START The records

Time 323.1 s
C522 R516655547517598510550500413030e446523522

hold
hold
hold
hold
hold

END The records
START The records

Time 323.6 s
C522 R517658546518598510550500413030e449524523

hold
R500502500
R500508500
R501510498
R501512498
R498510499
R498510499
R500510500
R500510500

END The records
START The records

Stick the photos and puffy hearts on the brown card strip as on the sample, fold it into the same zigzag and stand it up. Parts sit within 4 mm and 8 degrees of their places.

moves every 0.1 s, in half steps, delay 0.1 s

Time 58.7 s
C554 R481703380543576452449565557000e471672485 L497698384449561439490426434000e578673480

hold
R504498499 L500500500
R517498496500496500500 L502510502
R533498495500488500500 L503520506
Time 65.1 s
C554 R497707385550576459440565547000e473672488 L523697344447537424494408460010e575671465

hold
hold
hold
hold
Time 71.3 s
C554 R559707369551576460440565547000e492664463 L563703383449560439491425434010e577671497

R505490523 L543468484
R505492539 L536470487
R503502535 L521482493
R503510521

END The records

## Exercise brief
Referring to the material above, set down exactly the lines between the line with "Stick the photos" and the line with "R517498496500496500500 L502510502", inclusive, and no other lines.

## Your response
Stick the photos and puffy hearts on the brown card strip as on the sample, fold it into the same zigzag and stand it up. Parts sit within 4 mm and 8 degrees of their places.

moves every 0.1 s, in half steps, delay 0.1 s

Time 58.7 s
C554 R481703380543576452449565557000e471672485 L497698384449561439490426434000e578673480

hold
R504498499 L500500500
R517498496500496500500 L502510502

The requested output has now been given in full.